Midsummer is the most important time to aerate the pond. Run your pump/waterfall filter as much as is feasible to keep your fish happy. In larger ponds (with depths greater than 4ft and surface areas larger than 700 square feet) independent water circulation and/or diffused aeration is most efficient. Here is an example of a aeration system: (aerator). Moving water is key, the cycling of water allows for the elimination of harmful dissolved gases, and the import of oxygen into the water column, especially important at the sediment layer. Getting oxygen to the sediments allows of the degradation of organic material like leaves, fish waste, and assorted goo that accumulates over time. Just about all of the potential problems with ponds lies with in the accumulation of these organic sediments. Lucky for us, this time of year is the best time to attack those sediments.
If you don't have an aeration system for your pond, please give us a call. Each system is unique and needs to be sized for your system for best effect. (CSJ&J Gardens and Midwestponds.com 920-205-4560)

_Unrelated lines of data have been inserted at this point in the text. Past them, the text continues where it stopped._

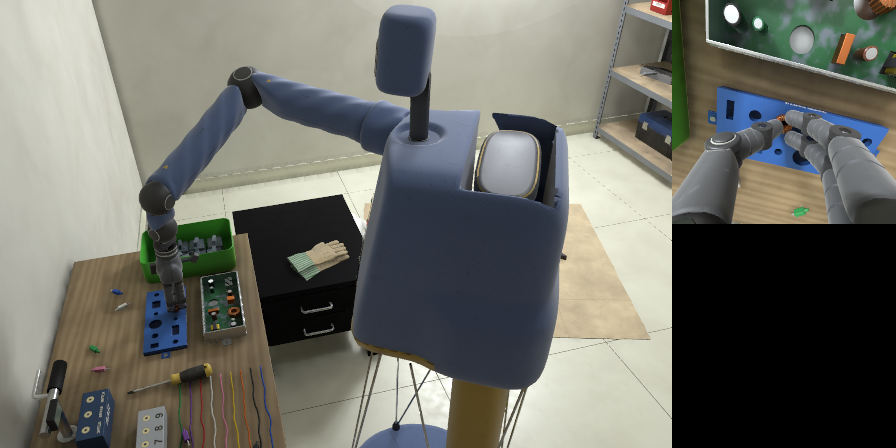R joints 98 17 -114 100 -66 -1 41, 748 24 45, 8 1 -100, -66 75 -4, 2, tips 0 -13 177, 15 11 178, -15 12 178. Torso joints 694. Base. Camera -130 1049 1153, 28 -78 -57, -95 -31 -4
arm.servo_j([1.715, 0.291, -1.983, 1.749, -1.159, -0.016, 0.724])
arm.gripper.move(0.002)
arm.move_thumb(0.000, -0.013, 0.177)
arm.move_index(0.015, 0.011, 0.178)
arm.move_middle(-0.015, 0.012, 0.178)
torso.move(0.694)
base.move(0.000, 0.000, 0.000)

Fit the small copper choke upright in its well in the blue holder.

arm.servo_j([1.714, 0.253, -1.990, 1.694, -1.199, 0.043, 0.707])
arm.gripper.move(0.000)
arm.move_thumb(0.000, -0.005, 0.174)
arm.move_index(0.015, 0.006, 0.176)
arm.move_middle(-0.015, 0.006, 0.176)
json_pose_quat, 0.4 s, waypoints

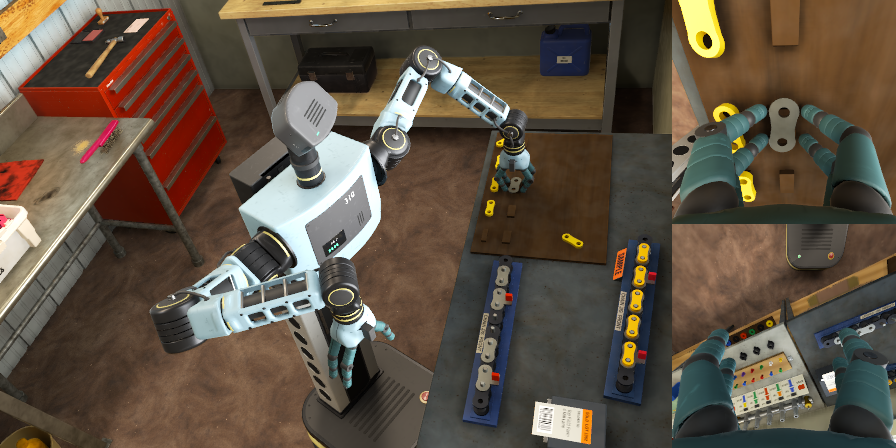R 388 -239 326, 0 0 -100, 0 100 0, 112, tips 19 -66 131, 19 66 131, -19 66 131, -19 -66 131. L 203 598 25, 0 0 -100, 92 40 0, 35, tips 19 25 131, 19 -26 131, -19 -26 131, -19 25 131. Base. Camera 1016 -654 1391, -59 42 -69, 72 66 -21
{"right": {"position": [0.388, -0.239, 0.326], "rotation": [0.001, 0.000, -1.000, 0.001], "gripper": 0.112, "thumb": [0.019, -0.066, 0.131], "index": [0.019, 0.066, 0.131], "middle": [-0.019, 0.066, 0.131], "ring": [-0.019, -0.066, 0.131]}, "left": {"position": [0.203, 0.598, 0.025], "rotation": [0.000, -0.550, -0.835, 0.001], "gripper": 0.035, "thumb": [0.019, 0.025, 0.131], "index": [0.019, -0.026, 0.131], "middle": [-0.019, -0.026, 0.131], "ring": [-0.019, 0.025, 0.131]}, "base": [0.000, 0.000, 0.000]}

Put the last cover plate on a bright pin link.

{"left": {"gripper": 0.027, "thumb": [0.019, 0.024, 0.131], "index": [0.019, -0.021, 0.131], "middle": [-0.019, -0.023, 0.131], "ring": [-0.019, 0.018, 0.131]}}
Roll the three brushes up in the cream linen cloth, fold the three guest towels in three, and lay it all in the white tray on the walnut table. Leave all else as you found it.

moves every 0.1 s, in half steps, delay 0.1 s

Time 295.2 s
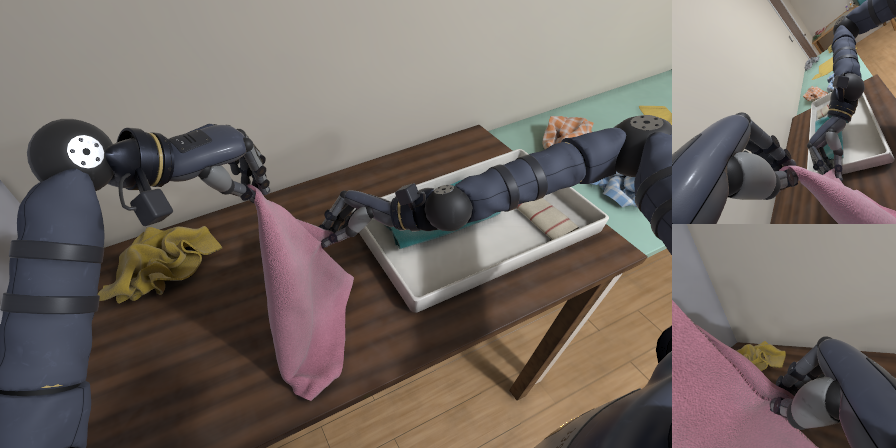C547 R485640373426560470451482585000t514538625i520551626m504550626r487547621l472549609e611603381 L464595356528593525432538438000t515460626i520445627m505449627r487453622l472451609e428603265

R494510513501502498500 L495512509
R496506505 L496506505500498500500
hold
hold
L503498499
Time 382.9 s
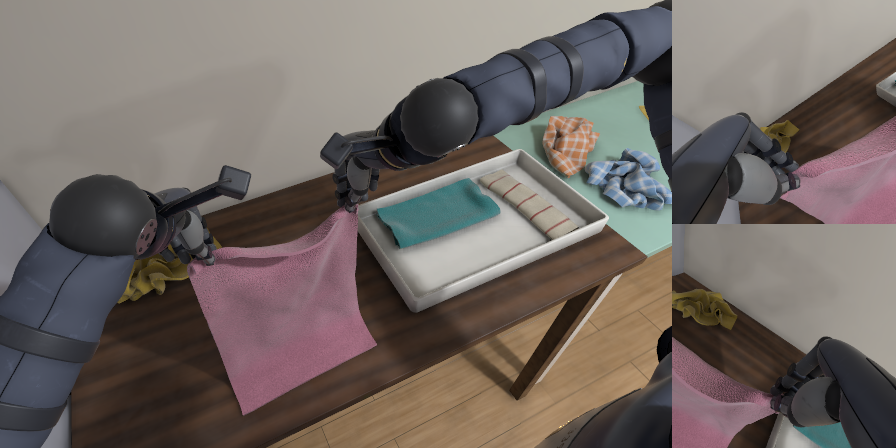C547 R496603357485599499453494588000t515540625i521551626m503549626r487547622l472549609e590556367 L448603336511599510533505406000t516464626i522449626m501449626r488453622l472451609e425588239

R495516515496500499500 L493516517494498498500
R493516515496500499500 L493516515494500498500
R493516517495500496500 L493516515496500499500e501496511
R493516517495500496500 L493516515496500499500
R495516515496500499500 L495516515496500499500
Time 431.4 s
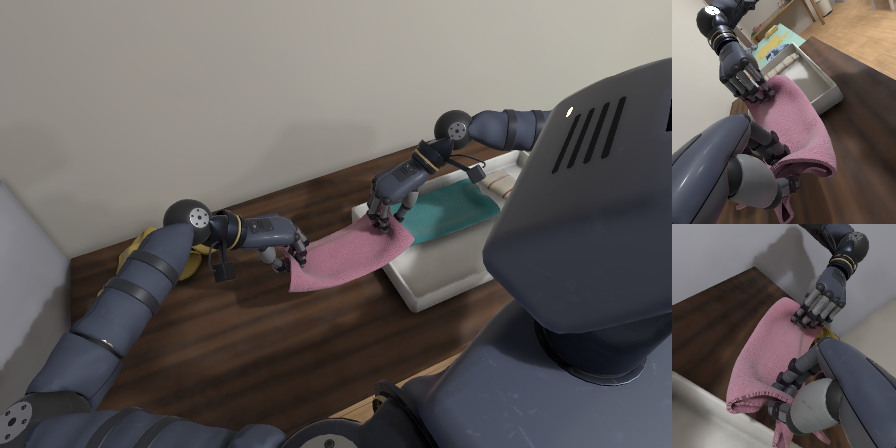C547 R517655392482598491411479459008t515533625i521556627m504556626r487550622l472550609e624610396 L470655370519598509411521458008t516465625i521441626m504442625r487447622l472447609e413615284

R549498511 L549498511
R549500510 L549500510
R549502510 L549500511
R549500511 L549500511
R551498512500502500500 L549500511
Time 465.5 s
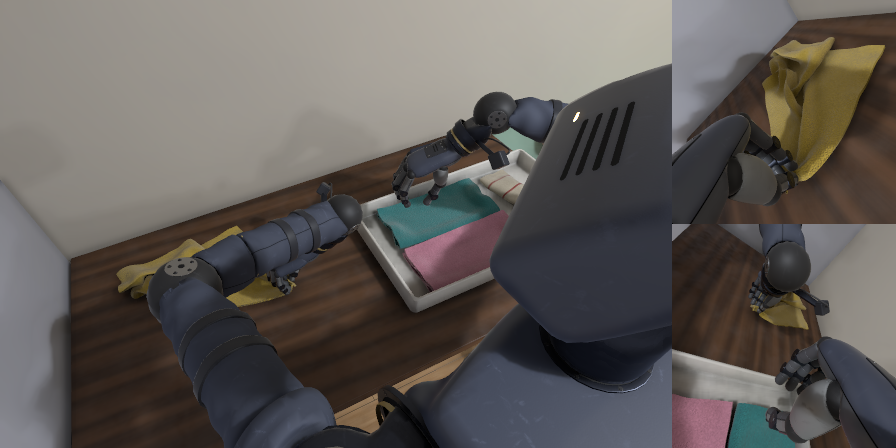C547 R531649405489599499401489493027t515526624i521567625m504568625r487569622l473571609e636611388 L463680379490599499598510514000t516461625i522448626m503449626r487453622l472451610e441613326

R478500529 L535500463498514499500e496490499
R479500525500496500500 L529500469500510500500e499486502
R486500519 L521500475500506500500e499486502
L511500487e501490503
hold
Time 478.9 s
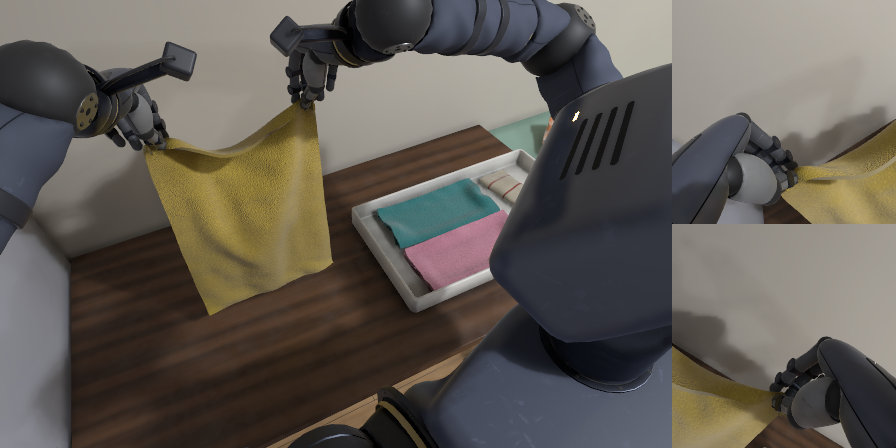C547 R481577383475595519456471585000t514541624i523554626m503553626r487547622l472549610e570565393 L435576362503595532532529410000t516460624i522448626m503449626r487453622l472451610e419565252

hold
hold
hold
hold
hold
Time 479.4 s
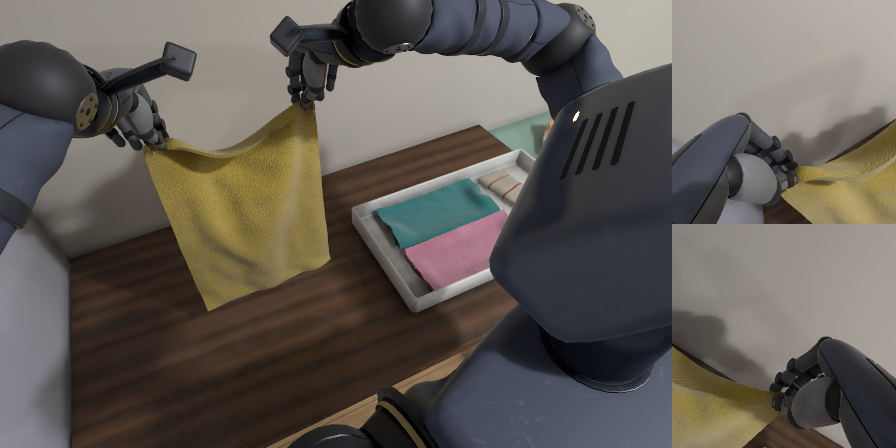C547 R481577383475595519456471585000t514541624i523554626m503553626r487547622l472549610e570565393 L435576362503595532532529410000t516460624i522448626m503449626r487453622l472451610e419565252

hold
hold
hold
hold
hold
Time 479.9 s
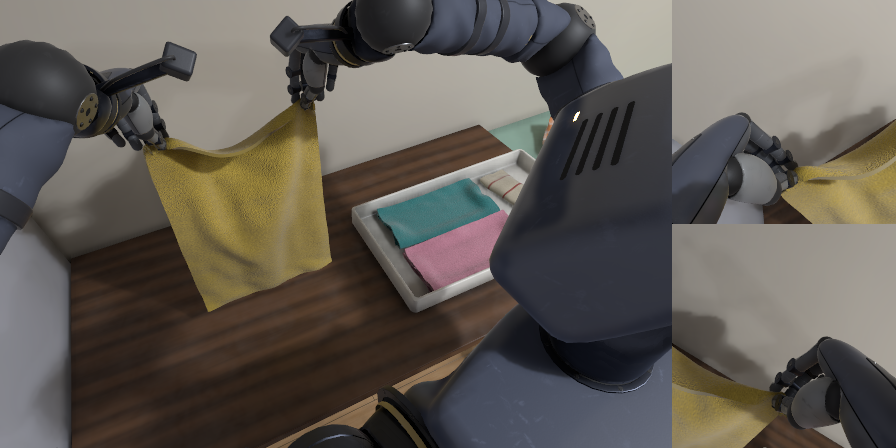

Your aerator is your single best tool for the reduction of organic muck. Here are some ways to make it better.
1. Start and/or bump up the dose of your bacteria regime for the breakdown of the goop. Summertime bacteria like ( Bacteria) will supercharge your system. ponds of all sizes will benefit from the addition of beneficial bacteria during the summer months. There are lots of bacteria products out there; my advise is to try different brands each year until you find the one that works best for your system. Everyone's water chemistry is different and each bacteria strain grew up in slightly different environments, so try a few out and find one that works well for your pond. For large ponds your should be using 1-3 pound of bacteria per week, I can help you out there, just give us a call and we can set you up with a product and dose schedule that will get you started on the right track.
2. For watergarden, run your filter system into the night and very early in the morning, as the times just after dusk and before dawn are the times where oxygen levels will be at their lowest. During these times, the plants/algae stop producing oxygen and actually start consuming it. So it is very important that we are always turning in more oxygen to eliminate the possibility of an oxygen depletion.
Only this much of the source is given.